Known almost as much for his afro as for his penchant for local music, Nerf still mans the fort at KTCL as both program director and afternoon-drive guy. Musicians should be glad he's stuck around; Nerf was an early champion of bands like the Fray and Meese, and he remains committed to pushing the scene. But he also does his bit for bad music, too: "Make It Stop," a 4:05 p.m. daily feature during which he plays a song that sucks and doesn't pull the plug until a caller correctly names the artist and title.

Eric Kahnert, who joined the Channel 9 weekend team late last year from an NBC affiliate in Albuquerque, is young and serious — and very, very slick. In fact, he sports a mini-Ed Grimley oil-slick cowlick in front. It's a popular look these days: bed head for the post-college crowd.

Willy Wonka's Chocolate Factory has nothing on NetDevil. The Louisville-based video-game company is developing LEGO Universe, an online game based on everybody's favorite building toy, and as part of its research, the toy manufacturer sent the outfit a sampling of some of the building blocks it would be working with. NetDevil now boasts in the vicinity of ten million LEGO bricks, one of the largest known collections in the world. Not surprisingly, the company's HQ is like a super-sized version of every kids' dream: LEGO models everywhere, video games stacked sky-high, energy-drink-guzzling techies zipping around the cavernous space on scooters. The bad news is that aside from VIPs and a handful of very lucky local school groups, very few outsiders have gotten a chance to see this stash. Still, when LEGO Universe comes out later this year, Coloradans can be content in the knowledge that the inspiration for this wacky online world is just down the road.

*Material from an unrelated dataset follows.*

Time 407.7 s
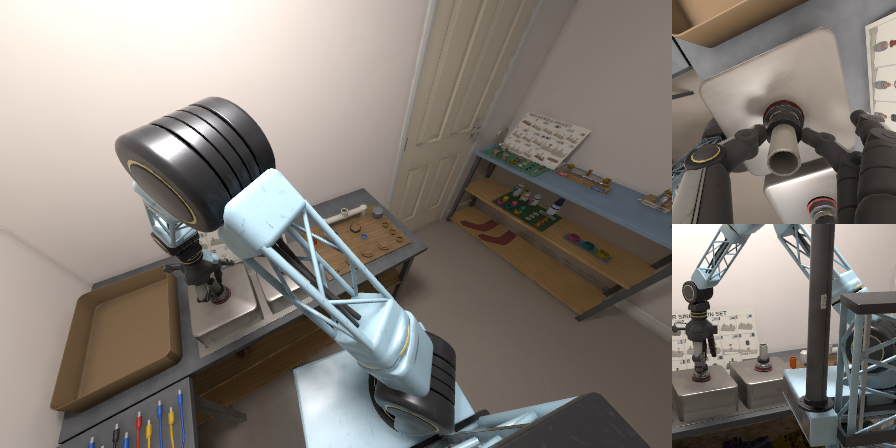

Coming or going, rush hour on Leetsdale Drive is a toxic sea of traffic and exhaust. Which makes Belcaro Paint's changing electronic sign a breath of fresh air. Not content with simply offering the temperature and time, this sign will occasionally make you laugh out loud by flashing such come-ons as "We shake our cans for you," "We have big tints" or "Pick up gals. here." We brake for funny.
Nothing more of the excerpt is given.